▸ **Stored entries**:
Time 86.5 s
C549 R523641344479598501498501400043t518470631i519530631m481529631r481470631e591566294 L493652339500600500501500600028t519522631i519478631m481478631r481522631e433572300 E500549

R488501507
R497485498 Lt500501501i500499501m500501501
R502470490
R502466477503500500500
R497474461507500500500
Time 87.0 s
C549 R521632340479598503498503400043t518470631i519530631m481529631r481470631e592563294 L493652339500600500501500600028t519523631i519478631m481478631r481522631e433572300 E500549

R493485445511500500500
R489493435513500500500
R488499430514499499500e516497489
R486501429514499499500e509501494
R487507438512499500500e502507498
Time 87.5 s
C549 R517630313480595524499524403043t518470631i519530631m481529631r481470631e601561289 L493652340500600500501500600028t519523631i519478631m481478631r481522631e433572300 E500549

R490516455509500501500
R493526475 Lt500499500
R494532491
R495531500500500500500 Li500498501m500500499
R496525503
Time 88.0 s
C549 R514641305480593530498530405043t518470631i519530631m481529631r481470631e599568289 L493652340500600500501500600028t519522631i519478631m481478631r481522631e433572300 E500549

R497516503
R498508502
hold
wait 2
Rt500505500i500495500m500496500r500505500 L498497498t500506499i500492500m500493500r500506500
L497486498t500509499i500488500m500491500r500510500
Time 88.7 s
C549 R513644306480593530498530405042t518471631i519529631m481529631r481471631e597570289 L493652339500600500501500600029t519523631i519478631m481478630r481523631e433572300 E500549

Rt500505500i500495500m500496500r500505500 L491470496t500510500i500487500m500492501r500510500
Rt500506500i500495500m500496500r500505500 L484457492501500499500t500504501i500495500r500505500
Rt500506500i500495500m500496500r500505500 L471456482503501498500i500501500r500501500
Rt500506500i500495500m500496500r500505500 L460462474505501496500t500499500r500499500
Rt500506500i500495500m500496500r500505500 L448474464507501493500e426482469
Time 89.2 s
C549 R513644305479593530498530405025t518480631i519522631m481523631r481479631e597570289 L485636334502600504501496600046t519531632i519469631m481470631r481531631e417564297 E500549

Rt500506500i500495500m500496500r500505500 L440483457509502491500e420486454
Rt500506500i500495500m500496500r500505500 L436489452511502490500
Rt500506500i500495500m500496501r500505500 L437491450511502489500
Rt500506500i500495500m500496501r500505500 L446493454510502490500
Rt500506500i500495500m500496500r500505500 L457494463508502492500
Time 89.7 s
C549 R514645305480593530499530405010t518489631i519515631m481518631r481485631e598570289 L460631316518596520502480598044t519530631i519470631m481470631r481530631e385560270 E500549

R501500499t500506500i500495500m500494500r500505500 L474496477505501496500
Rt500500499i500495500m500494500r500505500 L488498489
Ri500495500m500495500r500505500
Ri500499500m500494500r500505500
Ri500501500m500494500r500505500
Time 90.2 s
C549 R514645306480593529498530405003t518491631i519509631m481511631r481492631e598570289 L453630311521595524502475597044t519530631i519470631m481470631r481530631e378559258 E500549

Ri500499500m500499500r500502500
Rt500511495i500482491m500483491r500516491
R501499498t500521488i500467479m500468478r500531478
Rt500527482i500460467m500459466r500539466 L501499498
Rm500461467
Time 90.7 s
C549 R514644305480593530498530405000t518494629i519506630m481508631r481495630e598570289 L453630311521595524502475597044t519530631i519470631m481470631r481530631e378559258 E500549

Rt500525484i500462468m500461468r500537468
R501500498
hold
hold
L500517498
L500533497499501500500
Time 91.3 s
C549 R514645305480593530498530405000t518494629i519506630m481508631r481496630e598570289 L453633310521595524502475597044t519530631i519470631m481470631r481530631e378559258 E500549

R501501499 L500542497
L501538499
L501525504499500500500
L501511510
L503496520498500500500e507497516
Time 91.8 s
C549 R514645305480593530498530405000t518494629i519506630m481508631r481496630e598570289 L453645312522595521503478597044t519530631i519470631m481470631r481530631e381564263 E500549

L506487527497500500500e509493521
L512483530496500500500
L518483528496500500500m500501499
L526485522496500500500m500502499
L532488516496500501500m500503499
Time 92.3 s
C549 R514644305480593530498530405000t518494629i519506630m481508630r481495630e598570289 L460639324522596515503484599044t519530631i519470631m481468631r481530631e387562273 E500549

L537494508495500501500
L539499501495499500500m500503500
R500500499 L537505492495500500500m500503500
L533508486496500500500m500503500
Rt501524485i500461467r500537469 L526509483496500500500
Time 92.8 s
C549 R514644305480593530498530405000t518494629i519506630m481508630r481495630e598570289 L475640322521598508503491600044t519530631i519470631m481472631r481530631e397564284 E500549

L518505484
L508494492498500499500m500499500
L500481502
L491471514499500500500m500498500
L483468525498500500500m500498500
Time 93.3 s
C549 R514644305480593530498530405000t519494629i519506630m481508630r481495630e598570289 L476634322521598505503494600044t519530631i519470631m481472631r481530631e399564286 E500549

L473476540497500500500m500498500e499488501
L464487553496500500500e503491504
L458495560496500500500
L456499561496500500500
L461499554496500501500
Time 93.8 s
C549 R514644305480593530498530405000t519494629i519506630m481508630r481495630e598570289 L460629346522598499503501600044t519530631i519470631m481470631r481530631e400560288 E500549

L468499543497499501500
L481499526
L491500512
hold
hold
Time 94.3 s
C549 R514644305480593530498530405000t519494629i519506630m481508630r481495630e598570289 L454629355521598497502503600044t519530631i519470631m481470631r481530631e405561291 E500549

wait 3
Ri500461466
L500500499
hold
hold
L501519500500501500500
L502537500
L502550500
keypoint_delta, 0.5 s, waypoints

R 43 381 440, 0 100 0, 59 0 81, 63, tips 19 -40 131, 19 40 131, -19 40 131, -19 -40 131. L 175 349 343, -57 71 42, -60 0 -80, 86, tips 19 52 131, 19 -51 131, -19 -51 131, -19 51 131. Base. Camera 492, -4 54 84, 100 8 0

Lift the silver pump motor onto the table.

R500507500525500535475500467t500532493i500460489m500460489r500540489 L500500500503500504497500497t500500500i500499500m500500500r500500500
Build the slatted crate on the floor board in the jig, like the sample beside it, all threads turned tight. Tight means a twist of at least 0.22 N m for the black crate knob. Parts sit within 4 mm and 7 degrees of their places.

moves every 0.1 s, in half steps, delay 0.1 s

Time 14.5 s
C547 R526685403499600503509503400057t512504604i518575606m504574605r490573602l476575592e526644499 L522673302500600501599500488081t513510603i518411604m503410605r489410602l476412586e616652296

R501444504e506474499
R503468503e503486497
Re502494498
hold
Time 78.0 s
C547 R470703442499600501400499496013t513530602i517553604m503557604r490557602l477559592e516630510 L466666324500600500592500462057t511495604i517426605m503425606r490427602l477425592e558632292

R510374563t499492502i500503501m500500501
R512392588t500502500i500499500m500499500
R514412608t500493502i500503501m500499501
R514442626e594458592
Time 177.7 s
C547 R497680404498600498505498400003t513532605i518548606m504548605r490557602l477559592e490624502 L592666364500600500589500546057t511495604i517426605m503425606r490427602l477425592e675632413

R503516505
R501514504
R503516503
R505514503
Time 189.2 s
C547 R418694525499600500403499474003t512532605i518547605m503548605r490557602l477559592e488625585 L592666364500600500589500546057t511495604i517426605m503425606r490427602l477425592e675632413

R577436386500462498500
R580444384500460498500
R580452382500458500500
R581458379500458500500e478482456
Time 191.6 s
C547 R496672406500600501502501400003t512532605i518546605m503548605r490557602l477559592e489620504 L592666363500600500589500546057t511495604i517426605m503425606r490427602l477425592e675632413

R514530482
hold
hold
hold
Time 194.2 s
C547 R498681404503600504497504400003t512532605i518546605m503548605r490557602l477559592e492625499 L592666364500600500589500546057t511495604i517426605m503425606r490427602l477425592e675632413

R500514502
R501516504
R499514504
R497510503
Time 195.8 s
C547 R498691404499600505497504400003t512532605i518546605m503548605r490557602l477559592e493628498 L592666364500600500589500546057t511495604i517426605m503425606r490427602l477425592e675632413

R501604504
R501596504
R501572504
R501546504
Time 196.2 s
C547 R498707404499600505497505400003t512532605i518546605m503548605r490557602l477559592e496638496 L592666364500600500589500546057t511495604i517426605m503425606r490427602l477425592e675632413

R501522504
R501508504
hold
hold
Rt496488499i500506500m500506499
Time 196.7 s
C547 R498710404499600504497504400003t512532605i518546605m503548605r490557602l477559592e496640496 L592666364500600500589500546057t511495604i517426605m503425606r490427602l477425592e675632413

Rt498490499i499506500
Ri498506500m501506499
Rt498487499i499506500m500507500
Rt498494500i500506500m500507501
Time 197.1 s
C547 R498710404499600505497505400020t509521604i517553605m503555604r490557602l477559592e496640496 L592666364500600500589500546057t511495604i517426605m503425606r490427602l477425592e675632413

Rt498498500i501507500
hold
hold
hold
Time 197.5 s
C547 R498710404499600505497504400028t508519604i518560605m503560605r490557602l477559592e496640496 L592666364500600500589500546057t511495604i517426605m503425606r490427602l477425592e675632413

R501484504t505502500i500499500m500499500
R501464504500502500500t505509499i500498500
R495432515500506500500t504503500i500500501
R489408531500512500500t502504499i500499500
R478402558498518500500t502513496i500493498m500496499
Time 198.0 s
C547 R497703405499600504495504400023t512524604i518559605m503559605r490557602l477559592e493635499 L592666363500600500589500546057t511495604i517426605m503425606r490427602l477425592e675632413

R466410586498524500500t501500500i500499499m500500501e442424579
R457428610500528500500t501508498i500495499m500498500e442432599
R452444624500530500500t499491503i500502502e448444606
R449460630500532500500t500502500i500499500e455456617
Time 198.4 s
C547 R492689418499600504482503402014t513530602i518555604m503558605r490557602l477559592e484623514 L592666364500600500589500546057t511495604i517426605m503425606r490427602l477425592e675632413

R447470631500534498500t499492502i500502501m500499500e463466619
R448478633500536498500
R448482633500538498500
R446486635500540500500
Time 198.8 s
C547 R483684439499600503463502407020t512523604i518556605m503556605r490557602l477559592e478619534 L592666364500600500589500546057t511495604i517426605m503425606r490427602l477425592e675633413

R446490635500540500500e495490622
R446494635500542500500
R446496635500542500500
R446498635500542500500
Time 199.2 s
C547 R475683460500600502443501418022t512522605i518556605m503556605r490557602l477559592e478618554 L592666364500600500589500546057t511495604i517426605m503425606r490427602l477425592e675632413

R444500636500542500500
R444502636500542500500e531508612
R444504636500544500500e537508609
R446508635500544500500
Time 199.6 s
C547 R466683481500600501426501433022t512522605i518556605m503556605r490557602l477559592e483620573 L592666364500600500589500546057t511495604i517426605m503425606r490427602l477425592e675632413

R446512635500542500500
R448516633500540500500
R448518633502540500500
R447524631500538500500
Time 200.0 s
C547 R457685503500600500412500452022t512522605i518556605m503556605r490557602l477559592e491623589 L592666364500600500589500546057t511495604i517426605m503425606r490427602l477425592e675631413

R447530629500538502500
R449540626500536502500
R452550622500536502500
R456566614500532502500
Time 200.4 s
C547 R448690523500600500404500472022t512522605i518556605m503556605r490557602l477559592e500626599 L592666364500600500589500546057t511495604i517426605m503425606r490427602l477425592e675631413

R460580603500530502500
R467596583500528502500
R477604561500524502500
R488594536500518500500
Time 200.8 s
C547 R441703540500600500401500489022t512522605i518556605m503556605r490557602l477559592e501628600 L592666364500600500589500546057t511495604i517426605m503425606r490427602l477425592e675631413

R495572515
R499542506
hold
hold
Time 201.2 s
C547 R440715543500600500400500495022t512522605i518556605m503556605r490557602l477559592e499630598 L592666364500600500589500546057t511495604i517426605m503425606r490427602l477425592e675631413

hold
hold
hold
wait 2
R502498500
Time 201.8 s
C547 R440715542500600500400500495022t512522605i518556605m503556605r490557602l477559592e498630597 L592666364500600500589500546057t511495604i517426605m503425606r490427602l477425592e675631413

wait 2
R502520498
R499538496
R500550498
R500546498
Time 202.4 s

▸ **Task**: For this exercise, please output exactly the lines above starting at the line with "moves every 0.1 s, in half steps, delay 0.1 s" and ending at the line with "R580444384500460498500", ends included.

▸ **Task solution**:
moves every 0.1 s, in half steps, delay 0.1 s

Time 14.5 s
C547 R526685403499600503509503400057t512504604i518575606m504574605r490573602l476575592e526644499 L522673302500600501599500488081t513510603i518411604m503410605r489410602l476412586e616652296

R501444504e506474499
R503468503e503486497
Re502494498
hold
Time 78.0 s
C547 R470703442499600501400499496013t513530602i517553604m503557604r490557602l477559592e516630510 L466666324500600500592500462057t511495604i517426605m503425606r490427602l477425592e558632292

R510374563t499492502i500503501m500500501
R512392588t500502500i500499500m500499500
R514412608t500493502i500503501m500499501
R514442626e594458592
Time 177.7 s
C547 R497680404498600498505498400003t513532605i518548606m504548605r490557602l477559592e490624502 L592666364500600500589500546057t511495604i517426605m503425606r490427602l477425592e675632413

R503516505
R501514504
R503516503
R505514503
Time 189.2 s
C547 R418694525499600500403499474003t512532605i518547605m503548605r490557602l477559592e488625585 L592666364500600500589500546057t511495604i517426605m503425606r490427602l477425592e675632413

R577436386500462498500
R580444384500460498500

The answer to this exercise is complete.